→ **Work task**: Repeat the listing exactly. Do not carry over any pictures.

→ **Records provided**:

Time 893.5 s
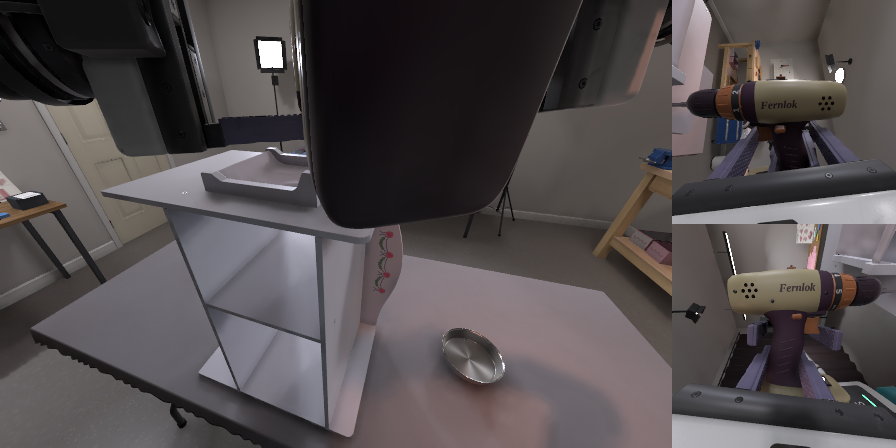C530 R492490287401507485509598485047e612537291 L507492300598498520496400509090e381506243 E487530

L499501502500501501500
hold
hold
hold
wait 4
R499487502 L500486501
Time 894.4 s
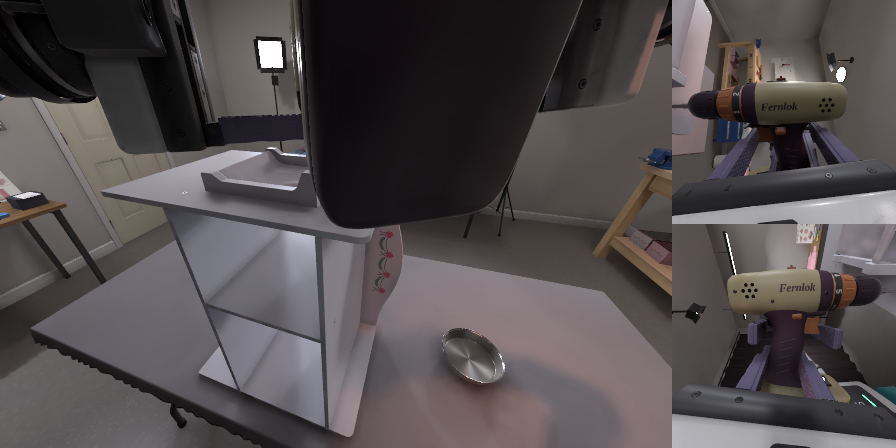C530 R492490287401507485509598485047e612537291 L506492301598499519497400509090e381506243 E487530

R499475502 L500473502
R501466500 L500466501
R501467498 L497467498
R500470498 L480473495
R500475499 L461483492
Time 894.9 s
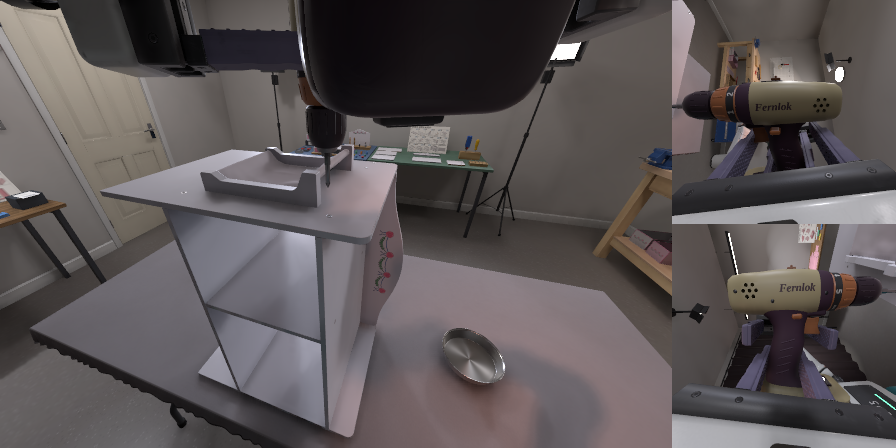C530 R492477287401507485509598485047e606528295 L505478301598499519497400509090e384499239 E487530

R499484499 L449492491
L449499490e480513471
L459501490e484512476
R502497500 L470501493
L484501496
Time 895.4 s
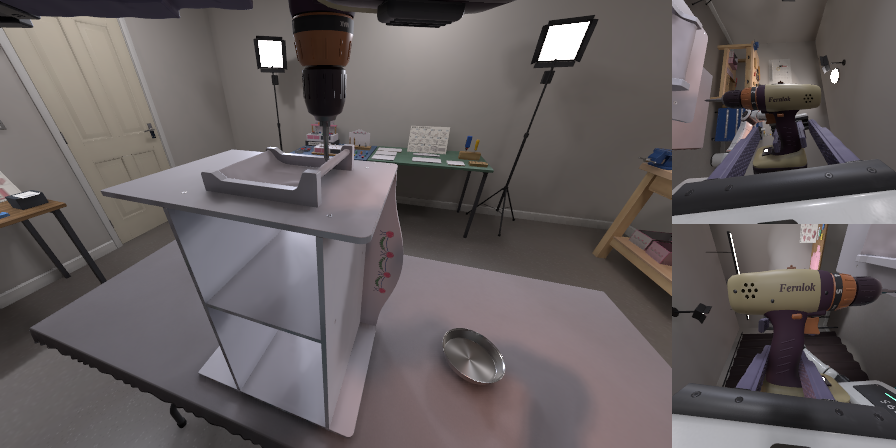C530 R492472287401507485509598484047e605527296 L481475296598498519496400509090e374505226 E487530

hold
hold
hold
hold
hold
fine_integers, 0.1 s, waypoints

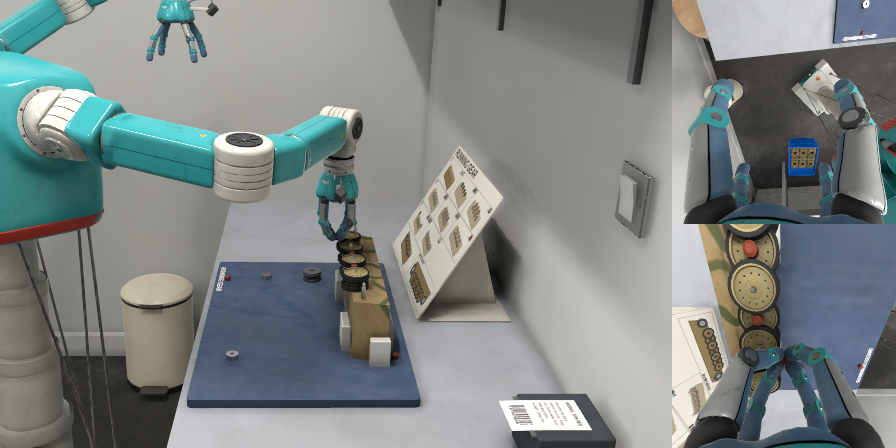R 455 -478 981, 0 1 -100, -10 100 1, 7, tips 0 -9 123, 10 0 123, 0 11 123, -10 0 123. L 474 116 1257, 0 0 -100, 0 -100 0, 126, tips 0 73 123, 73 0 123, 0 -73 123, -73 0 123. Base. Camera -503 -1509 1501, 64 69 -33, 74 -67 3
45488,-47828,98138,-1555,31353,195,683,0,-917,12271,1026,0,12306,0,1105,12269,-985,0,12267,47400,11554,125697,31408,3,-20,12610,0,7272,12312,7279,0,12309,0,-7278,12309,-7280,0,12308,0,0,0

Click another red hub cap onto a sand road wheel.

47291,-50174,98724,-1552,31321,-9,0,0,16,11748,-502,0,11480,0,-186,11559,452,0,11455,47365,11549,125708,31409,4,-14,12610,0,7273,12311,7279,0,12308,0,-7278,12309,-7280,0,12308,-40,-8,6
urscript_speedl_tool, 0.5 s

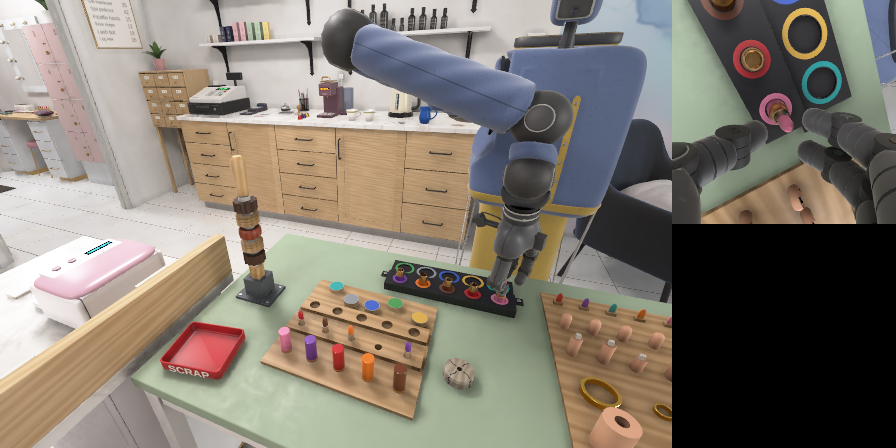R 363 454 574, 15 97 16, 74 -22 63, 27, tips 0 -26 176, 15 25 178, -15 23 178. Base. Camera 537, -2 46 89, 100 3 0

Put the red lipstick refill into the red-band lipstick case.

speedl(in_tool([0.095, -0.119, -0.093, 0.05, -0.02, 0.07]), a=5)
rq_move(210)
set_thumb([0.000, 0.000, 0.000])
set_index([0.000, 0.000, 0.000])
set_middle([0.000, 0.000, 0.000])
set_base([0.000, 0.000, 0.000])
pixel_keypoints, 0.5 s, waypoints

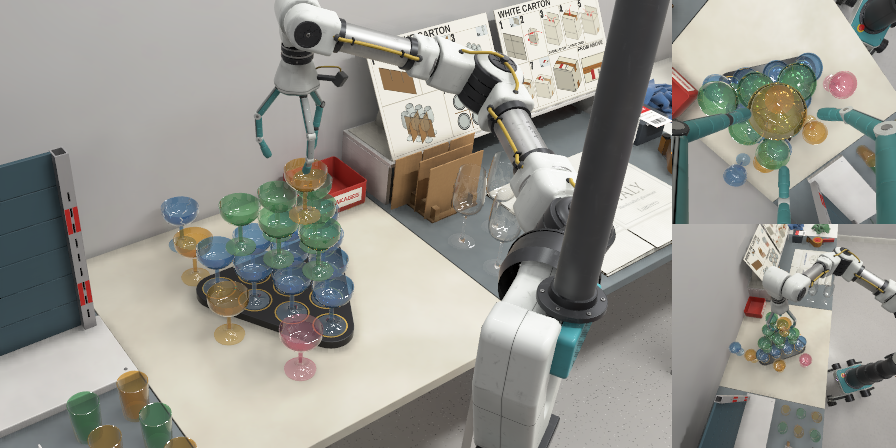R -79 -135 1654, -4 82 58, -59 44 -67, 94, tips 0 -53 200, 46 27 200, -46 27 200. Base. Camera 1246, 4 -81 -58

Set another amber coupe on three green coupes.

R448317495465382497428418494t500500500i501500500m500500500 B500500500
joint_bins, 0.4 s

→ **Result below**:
Time 893.5 s
C530 R492490287401507485509598485047e612537291 L507492300598498520496400509090e381506243 E487530

L499501502500501501500
hold
hold
hold
wait 4
R499487502 L500486501
Time 894.4 s
C530 R492490287401507485509598485047e612537291 L506492301598499519497400509090e381506243 E487530

R499475502 L500473502
R501466500 L500466501
R501467498 L497467498
R500470498 L480473495
R500475499 L461483492
Time 894.9 s
C530 R492477287401507485509598485047e606528295 L505478301598499519497400509090e384499239 E487530

R499484499 L449492491
L449499490e480513471
L459501490e484512476
R502497500 L470501493
L484501496
Time 895.4 s
C530 R492472287401507485509598484047e605527296 L481475296598498519496400509090e374505226 E487530

hold
hold
hold
hold
hold
fine_integers, 0.1 s, waypoints

R 455 -478 981, 0 1 -100, -10 100 1, 7, tips 0 -9 123, 10 0 123, 0 11 123, -10 0 123. L 474 116 1257, 0 0 -100, 0 -100 0, 126, tips 0 73 123, 73 0 123, 0 -73 123, -73 0 123. Base. Camera -503 -1509 1501, 64 69 -33, 74 -67 3
45488,-47828,98138,-1555,31353,195,683,0,-917,12271,1026,0,12306,0,1105,12269,-985,0,12267,47400,11554,125697,31408,3,-20,12610,0,7272,12312,7279,0,12309,0,-7278,12309,-7280,0,12308,0,0,0

Click another red hub cap onto a sand road wheel.

47291,-50174,98724,-1552,31321,-9,0,0,16,11748,-502,0,11480,0,-186,11559,452,0,11455,47365,11549,125708,31409,4,-14,12610,0,7273,12311,7279,0,12308,0,-7278,12309,-7280,0,12308,-40,-8,6
urscript_speedl_tool, 0.5 s

R 363 454 574, 15 97 16, 74 -22 63, 27, tips 0 -26 176, 15 25 178, -15 23 178. Base. Camera 537, -2 46 89, 100 3 0

Put the red lipstick refill into the red-band lipstick case.

speedl(in_tool([0.095, -0.119, -0.093, 0.05, -0.02, 0.07]), a=5)
rq_move(210)
set_thumb([0.000, 0.000, 0.000])
set_index([0.000, 0.000, 0.000])
set_middle([0.000, 0.000, 0.000])
set_base([0.000, 0.000, 0.000])
pixel_keypoints, 0.5 s, waypoints

R -79 -135 1654, -4 82 58, -59 44 -67, 94, tips 0 -53 200, 46 27 200, -46 27 200. Base. Camera 1246, 4 -81 -58

Set another amber coupe on three green coupes.

R448317495465382497428418494t500500500i501500500m500500500 B500500500
joint_bins, 0.4 s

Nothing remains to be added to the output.